Landscape visiting scholars

Over the last 10 years, more than 20 visiting professors have come to the MSU Landscape Architecture Program to spend six to 12 months working with LA faculty and experiencing the United States.

Photo of Professor Joanne Westphal at the CELA Conference in Beijing, China 2017, with Dr. Chong Qing Liu and Dr. Chong Qing.
Professor Joanne Westphal at the CELA Conference in Beijing, China 2017, with Dr. Chong Qing Liu (Jiangxi Agricultural University in Nanchang) and Dr. Chong Qing (China Agricultural University in Beijing), two visiting scholars who had been each at MSU for a year studying with Professor Burley.

International perspectives, cooperation, and engagement have been important to me since I was a six-year-old boy living in Canada, when my mother’s friends were Americans at the University of Alberta who either traveled to Africa to study people and animals, or who played music in concerts around the world. In high school, I had friends from India, Pakistan, United Kingdom, Malaysia, and Japan.

Entering academia, I always envisioned a very active international atmosphere. But in the beginning, such activity was limited and timid. At the University of Minnesota, all of my (very capable and kind) landscape instructors were Caucasian men from Minnesota or Wisconsin.

The MSU Landscape Architecture Program fared a little better with international participation because of Tom Hazletts’s FASLA international aspirations, Professor Mezga’s collegial relationship with professors in Poland, Warren Rauhe’s professional activities with Turkish colleagues, and Dr. Westphal’s interactions with Swedish professors. In addition, a few international students from Japan, South Korea, and Ireland enrolled in the LA program at MSU. But starting in about 2005, the intensity and level of activity began to increase.

MSU is often recognized in world rankings as a top-100 university. Numerous American universities have such a distinction, and academics and administrators from around the world desire to learn and gain experience from such exceptional institutions.

Most of the prestige and position for which universities around the world are constantly scrambling comes from obtaining research grants and publications.
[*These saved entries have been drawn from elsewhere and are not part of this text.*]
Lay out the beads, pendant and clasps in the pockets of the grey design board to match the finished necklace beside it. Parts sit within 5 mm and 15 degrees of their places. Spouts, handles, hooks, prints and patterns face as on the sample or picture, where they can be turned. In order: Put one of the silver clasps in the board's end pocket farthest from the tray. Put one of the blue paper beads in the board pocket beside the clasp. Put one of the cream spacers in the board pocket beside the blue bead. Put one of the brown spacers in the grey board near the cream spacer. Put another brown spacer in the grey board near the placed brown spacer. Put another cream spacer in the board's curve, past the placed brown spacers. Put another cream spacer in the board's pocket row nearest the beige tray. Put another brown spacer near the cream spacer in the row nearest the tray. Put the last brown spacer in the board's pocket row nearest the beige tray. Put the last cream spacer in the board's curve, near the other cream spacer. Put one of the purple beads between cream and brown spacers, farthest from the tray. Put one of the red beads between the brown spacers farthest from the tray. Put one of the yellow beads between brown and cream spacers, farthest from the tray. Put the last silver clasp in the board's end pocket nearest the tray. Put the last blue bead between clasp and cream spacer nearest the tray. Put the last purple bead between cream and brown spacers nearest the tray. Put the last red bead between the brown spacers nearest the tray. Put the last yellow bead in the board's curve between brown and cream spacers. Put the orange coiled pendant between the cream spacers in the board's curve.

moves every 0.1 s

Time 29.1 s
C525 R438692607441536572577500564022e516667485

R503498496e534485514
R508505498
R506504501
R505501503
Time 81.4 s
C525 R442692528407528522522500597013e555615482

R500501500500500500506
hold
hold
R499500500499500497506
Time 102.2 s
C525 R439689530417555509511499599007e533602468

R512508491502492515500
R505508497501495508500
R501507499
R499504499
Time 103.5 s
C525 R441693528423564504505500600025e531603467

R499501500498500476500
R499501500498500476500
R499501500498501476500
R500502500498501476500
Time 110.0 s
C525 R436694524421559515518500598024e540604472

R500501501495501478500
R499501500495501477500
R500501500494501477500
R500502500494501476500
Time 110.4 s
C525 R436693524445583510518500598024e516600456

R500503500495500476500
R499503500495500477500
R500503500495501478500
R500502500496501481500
In this age of electronic and digital information, universities can be compared and evaluated, and American universities in the Big Ten have done well.

Over the last 10 years, more than 20 visiting professors have come to the MSU Landscape Architecture Program to spend 6 to 12 months working with LA faculty and experiencing the United States. The visiting scholars have come primarily from China, with others from Turkey and Japan. In addition, there are frequent visits to the MSU LA Program from faculty in France and Portugal.
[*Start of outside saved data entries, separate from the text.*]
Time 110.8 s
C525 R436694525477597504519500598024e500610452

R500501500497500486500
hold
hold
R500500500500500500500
Visiting scholars are impressed with the international composition of the School of Planning, Design and Construction. The school has professors from Australia, South Korea, Turkey, India, China, South America, and Egypt.

Many universities around the world are not truly internationalized, employing mostly professors from their own countries. It may be difficult for some nations to use its tax revenues to fund a position held by someone from another country, and so academic positions are a little bit like internal employment opportunities for smart, talented people. Not everywhere is like that, but comparatively speaking, American universities are much more diverse.

Compared to LA programs around the world, I believe that Big Ten-affiliated LA programs are more focused on knowledge-building and research, especially for graduate students. Such university-wide attention has helped to keep many Big Ten schools in the top 100 rankings. According to the US News & World Report’s Best Global Universities for 2016, the top Big Ten universities rank as follows:

School                                     Rank
University of Michigan                  17

Northwestern University                25

University of Wisconsin                29

University of Minnesota                38

University of Maryland                  40

Ohio State University                   43

University of Illinois                      47

Penn State University                  56

Michigan State University            78

Rutgers University                       82

Purdue University                        90

This is an impressive showing among the 14 schools of the Big Ten—most countries do not have any of their universities in the top 100, and the Big Ten has 11.

The LA program at MSU has a long history, and landscape architectural academics from around the world inquire about opportunities to collaborate in order to interact with our faculty and to learn more about teaching methods and conducting high quality research. Much of the MSU LA program may have been strongly focused on the State of Michigan in the 1960s and 1970s, but now it is the combined focus on the world and the State of Michigan together that enriches the academic atmosphere at MSU.